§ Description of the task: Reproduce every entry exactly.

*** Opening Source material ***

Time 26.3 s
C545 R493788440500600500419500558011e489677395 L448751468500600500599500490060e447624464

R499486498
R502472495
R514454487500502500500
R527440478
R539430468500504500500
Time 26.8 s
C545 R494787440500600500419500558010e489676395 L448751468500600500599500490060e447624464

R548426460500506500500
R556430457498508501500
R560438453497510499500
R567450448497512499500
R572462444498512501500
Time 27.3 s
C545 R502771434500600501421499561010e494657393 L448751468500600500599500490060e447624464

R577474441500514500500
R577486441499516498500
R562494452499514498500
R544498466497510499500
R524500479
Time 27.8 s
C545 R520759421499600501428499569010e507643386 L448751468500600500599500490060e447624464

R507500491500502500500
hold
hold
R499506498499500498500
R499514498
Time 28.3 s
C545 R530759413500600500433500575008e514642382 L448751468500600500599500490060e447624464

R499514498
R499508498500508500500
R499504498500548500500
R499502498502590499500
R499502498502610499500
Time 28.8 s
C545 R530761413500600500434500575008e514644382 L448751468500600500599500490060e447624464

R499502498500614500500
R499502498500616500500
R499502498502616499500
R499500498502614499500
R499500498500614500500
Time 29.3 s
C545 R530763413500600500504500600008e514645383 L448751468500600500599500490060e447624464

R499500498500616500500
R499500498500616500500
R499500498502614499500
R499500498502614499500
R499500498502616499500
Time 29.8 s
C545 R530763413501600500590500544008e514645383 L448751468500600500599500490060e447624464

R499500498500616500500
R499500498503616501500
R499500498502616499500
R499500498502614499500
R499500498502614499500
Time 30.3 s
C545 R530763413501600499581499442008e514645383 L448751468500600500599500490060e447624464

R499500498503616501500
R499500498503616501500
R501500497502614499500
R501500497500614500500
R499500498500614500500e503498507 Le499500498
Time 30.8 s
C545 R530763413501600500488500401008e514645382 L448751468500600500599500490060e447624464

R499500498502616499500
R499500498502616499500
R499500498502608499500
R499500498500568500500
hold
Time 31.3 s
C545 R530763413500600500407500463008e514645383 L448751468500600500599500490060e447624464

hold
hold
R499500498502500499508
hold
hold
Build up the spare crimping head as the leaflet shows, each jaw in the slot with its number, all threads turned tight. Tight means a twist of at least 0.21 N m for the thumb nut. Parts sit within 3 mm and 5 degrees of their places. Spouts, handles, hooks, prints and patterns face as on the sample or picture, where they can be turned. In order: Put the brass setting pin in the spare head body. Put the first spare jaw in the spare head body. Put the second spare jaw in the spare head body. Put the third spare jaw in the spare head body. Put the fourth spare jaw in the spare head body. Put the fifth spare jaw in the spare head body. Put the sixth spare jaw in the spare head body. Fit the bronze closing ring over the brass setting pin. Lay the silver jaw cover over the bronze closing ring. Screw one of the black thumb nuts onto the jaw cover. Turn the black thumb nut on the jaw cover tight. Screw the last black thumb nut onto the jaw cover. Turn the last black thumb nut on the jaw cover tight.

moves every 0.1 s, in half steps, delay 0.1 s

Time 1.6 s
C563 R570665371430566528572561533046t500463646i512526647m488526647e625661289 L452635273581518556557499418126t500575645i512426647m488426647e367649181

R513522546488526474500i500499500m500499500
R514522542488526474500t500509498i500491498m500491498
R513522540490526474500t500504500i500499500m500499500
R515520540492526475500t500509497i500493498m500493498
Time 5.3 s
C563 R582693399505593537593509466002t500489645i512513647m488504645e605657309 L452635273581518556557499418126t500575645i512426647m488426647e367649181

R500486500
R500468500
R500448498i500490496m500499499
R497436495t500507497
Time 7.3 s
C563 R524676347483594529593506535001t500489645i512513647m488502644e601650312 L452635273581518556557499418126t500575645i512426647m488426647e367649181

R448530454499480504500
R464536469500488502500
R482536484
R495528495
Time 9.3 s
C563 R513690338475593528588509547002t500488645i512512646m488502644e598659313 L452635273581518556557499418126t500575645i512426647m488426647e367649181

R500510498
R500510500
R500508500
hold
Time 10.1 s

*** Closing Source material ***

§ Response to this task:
Time 26.3 s
C545 R493788440500600500419500558011e489677395 L448751468500600500599500490060e447624464

R499486498
R502472495
R514454487500502500500
R527440478
R539430468500504500500
Time 26.8 s
C545 R494787440500600500419500558010e489676395 L448751468500600500599500490060e447624464

R548426460500506500500
R556430457498508501500
R560438453497510499500
R567450448497512499500
R572462444498512501500
Time 27.3 s
C545 R502771434500600501421499561010e494657393 L448751468500600500599500490060e447624464

R577474441500514500500
R577486441499516498500
R562494452499514498500
R544498466497510499500
R524500479
Time 27.8 s
C545 R520759421499600501428499569010e507643386 L448751468500600500599500490060e447624464

R507500491500502500500
hold
hold
R499506498499500498500
R499514498
Time 28.3 s
C545 R530759413500600500433500575008e514642382 L448751468500600500599500490060e447624464

R499514498
R499508498500508500500
R499504498500548500500
R499502498502590499500
R499502498502610499500
Time 28.8 s
C545 R530761413500600500434500575008e514644382 L448751468500600500599500490060e447624464

R499502498500614500500
R499502498500616500500
R499502498502616499500
R499500498502614499500
R499500498500614500500
Time 29.3 s
C545 R530763413500600500504500600008e514645383 L448751468500600500599500490060e447624464

R499500498500616500500
R499500498500616500500
R499500498502614499500
R499500498502614499500
R499500498502616499500
Time 29.8 s
C545 R530763413501600500590500544008e514645383 L448751468500600500599500490060e447624464

R499500498500616500500
R499500498503616501500
R499500498502616499500
R499500498502614499500
R499500498502614499500
Time 30.3 s
C545 R530763413501600499581499442008e514645383 L448751468500600500599500490060e447624464

R499500498503616501500
R499500498503616501500
R501500497502614499500
R501500497500614500500
R499500498500614500500e503498507 Le499500498
Time 30.8 s
C545 R530763413501600500488500401008e514645382 L448751468500600500599500490060e447624464

R499500498502616499500
R499500498502616499500
R499500498502608499500
R499500498500568500500
hold
Time 31.3 s
C545 R530763413500600500407500463008e514645383 L448751468500600500599500490060e447624464

hold
hold
R499500498502500499508
hold
hold
Build up the spare crimping head as the leaflet shows, each jaw in the slot with its number, all threads turned tight. Tight means a twist of at least 0.21 N m for the thumb nut. Parts sit within 3 mm and 5 degrees of their places. Spouts, handles, hooks, prints and patterns face as on the sample or picture, where they can be turned. In order: Put the brass setting pin in the spare head body. Put the first spare jaw in the spare head body. Put the second spare jaw in the spare head body. Put the third spare jaw in the spare head body. Put the fourth spare jaw in the spare head body. Put the fifth spare jaw in the spare head body. Put the sixth spare jaw in the spare head body. Fit the bronze closing ring over the brass setting pin. Lay the silver jaw cover over the bronze closing ring. Screw one of the black thumb nuts onto the jaw cover. Turn the black thumb nut on the jaw cover tight. Screw the last black thumb nut onto the jaw cover. Turn the last black thumb nut on the jaw cover tight.

moves every 0.1 s, in half steps, delay 0.1 s

Time 1.6 s
C563 R570665371430566528572561533046t500463646i512526647m488526647e625661289 L452635273581518556557499418126t500575645i512426647m488426647e367649181

R513522546488526474500i500499500m500499500
R514522542488526474500t500509498i500491498m500491498
R513522540490526474500t500504500i500499500m500499500
R515520540492526475500t500509497i500493498m500493498
Time 5.3 s
C563 R582693399505593537593509466002t500489645i512513647m488504645e605657309 L452635273581518556557499418126t500575645i512426647m488426647e367649181

R500486500
R500468500
R500448498i500490496m500499499
R497436495t500507497
Time 7.3 s
C563 R524676347483594529593506535001t500489645i512513647m488502644e601650312 L452635273581518556557499418126t500575645i512426647m488426647e367649181

R448530454499480504500
R464536469500488502500
R482536484
R495528495
Time 9.3 s
C563 R513690338475593528588509547002t500488645i512512646m488502644e598659313 L452635273581518556557499418126t500575645i512426647m488426647e367649181

R500510498
R500510500
R500508500
hold
Time 10.1 s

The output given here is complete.